The savings rate in the year through March was minus 1.3 per cent, the first negative reading in data back to 1955, the Cabinet Office said. Real earnings fell 4.3 per cent in November from a year earlier, a 17th straight decline and the steepest tumble since December 2009, the labour ministry said on Friday.
A higher sales tax combined with the central bank's record easing are driving up living costs, squeezing household budgets and damping consumption. Abe's task is to convince companies to agree to higher wages in next spring's labor talks to sustain a recovery.

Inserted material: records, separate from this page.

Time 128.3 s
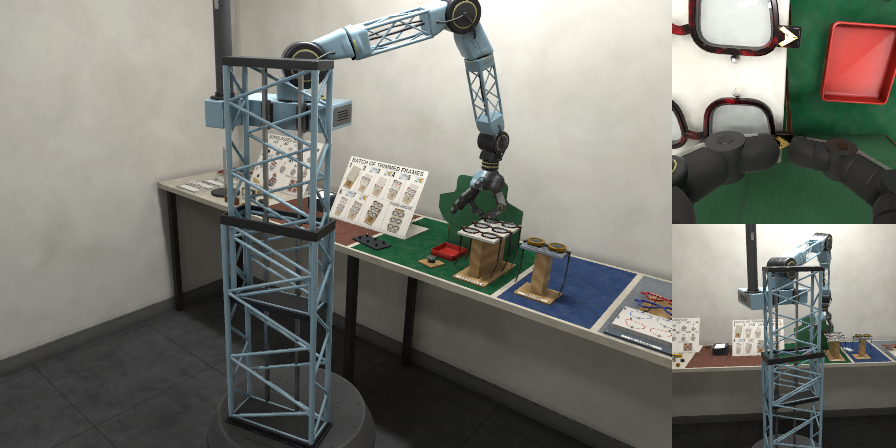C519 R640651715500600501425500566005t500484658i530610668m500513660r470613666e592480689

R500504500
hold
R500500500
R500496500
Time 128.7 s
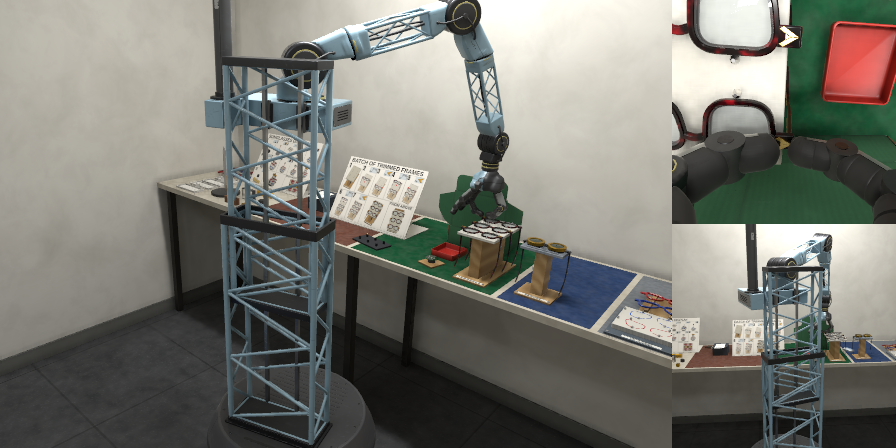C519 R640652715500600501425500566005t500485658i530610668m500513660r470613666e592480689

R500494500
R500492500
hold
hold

"Households are suffering from a decline in real income," said Hiromichi Shirakawa, an economist at Credit Suisse Group AG who used to work at the Bank of Japan.
Abe is trying to generate a virtuous cycle in the economy, where higher incomes fuel consumer spending, which in turn prompts companies to boost investment and wages. Last week he secured a pledge from business leaders to do their best to boost pay next year.
The government will aim for wages to increase faster than inflation next year, Economy Minister Akira Amari said last week. BOJ Governor Haruhiko Kuroda said yesterday he'd watch the spring wage talks "with strong interest."
Labour shortage
The savings rate, which the Cabinet Office calculates by dividing savings by the sum of disposable income and pension payments, peaked at 23.1 per cent in financial year 1975.
As Japan's population ages, its growing ranks of elderly are tapping their savings, according to the Cabinet Office. Consumers also ran down savings to make purchases ahead of a sales tax-increase in April, the first since 1997.
The shrinking workforce is intensifying a labor shortage that Kuroda has said will prompt an increasing number of companies to boost pay to secure workers.
Today's data showed there were 1.12 jobs available for every person seeking a position, the most since 1992. The jobless rate, at 3.5 per cent, remained at lows unseen since 1997.
The preliminary wage data released today lack a large enough sample and include some biases, so the final figures may be revised upward, according to Hiroaki Muto, an economist at Sumitomo Mitsui Asset Management Co.
"Looking ahead, wages will probably rise but not accelerate," said Muto.